The Water Authority will continue limiting water deliveries to its 24 member agencies through June 2011. The Board also voted to leave in place a Level 2 Drought Alert condition for a second straight year. It is the first time in the Water Authority’s history that customers have faced mandatory conservation restrictions for two consecutive years.

Though the region experienced above average precipitation during the recent rainy season, supplies are still low due to pumping restrictions in the Bay Delta. The Department of Water Resources determined only 45 percent of requested water deliveries would be permitted to pass through the Bay Delta in 2010 due to concerns over endangered fish species in the Bay Delta.

The Water Authority Board’s decision means urban water use in the region must remain at least 8 percent below levels prior to July 2009, when conservation requirements took effect.
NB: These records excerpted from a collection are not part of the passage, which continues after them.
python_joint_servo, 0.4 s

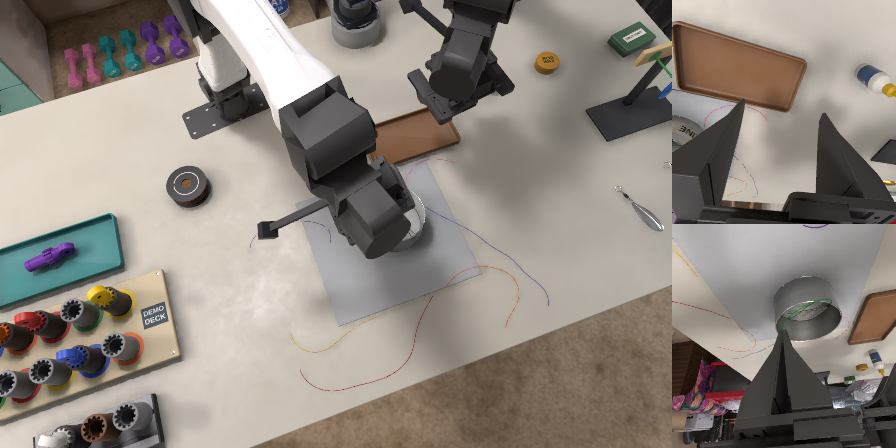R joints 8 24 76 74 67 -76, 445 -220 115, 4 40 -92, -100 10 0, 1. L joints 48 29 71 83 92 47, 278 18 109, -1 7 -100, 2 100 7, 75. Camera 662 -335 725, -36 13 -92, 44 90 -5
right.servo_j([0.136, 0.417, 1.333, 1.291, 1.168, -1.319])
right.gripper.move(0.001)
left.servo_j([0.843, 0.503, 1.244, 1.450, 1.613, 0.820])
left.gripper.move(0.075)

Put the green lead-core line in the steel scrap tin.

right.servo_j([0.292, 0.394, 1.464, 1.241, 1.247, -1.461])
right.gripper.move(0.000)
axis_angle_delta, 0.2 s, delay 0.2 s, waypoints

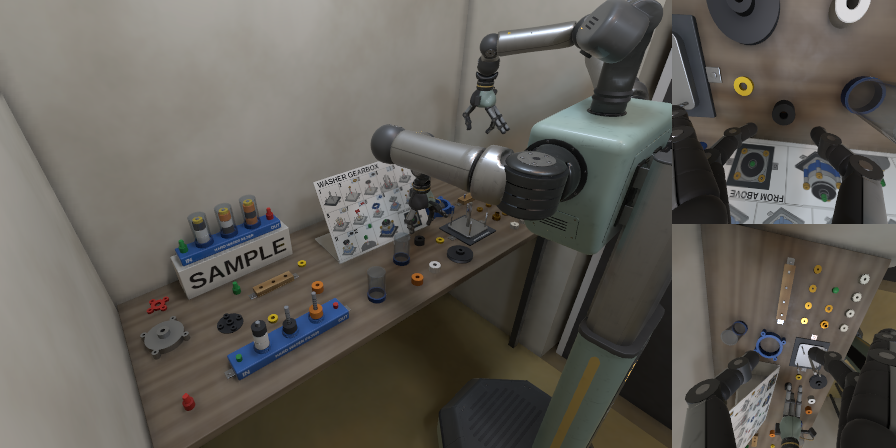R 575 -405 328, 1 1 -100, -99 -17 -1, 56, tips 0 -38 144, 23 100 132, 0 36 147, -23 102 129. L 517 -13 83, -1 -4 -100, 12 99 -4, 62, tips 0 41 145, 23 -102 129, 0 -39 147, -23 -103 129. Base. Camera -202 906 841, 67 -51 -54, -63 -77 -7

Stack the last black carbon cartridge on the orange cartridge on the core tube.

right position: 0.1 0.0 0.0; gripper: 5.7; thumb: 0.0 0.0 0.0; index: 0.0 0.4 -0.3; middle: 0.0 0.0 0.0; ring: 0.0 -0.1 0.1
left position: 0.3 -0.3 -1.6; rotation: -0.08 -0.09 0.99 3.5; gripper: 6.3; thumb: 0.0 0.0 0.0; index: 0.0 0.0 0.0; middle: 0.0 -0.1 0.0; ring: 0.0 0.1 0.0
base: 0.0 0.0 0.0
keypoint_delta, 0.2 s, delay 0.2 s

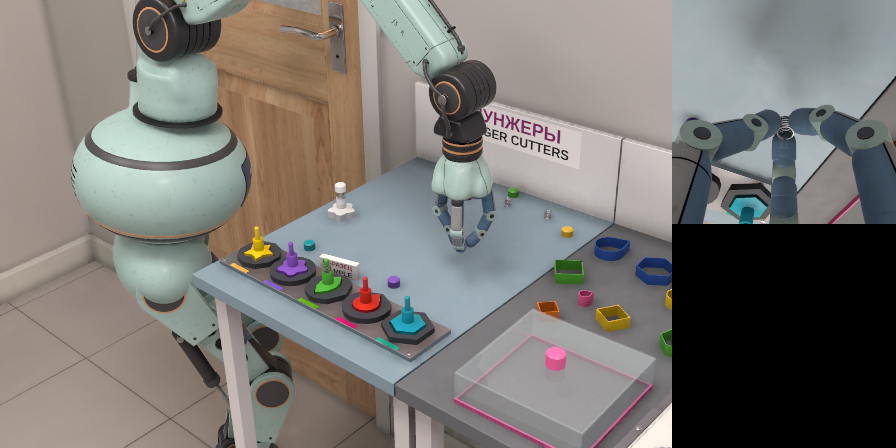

Conservation requirements within local water districts may vary depending on the portion of its water each agency receives from the Water Authority.

Since drought restrictions were instituted, urban water use has fallen 15 percent, compared with the previous year. Water Authority officials attribute the reduction in water use to improved water conservation by residents and businesses, suppressed demand due to the ongoing recession and an average rainfall year following several years of below-average rainfall.

“The region has responded well to the need to reduce our water use,” said Claude “Bud” Lewis, chair of the Water Authority Board. “Our residents and businesses will need to continue following water use restrictions in their community.”

The Board also set a public hearing on the Carlsbad Desalination Project for June 10. Developer, Poseidon Resources will give a progress report on the plant, which is expected to provide 50 million gallons per day of potable water once complete in 2012.